So many of you wrote expressing your angst about cleaning up after people who inevitably type two spaces after every period that I figured I’d devote this issue to showing you how to get rid of the double spaces – easily and quickly.

In fact, you can record a macro that does the trick, and it’ll take you all of about thirty seconds. Here’s how:

> Click Tools | Macro | Record New Macro

> In the Macro Name box type ReplaceTwoSpaces (or something equally indicative). Click OK.

> The macro recorder is going. You can see the Recording toolbar.

> Click Edit | Replace. In the Find What box type a period followed by two spaces. In the Replace With box type a period followed by one space. Click Replace All.

> Over on the Recording toolbar click the button on the left – the one that says Stop Recording.

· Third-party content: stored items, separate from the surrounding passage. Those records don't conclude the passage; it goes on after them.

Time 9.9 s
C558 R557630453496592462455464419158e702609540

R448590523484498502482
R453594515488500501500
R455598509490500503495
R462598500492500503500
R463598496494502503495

You now have a macro called ReplaceTwoSpaces that replaces every occurrence of period-space-space with period-space.

To make put a button on one of your toolbars to make it easier to run that macro:

> Click Tools | Customize | Commands.

> Make sure the box marked Save in: says normal.dot

> Under Categories (on the left) click Macros

> Under Commands (on the right) click and drag Normal.NewMacros.ReplaceTwoSpaces to a convenient location on any of your toolbars.

> Right-click the new toolbar button, which says Normal.NewMacros.ReplaceTwoSpaces, and in the Name box, type a much better name for the toolbar button (say, ZapSpaces).

> In the Customize dialog box, click Close.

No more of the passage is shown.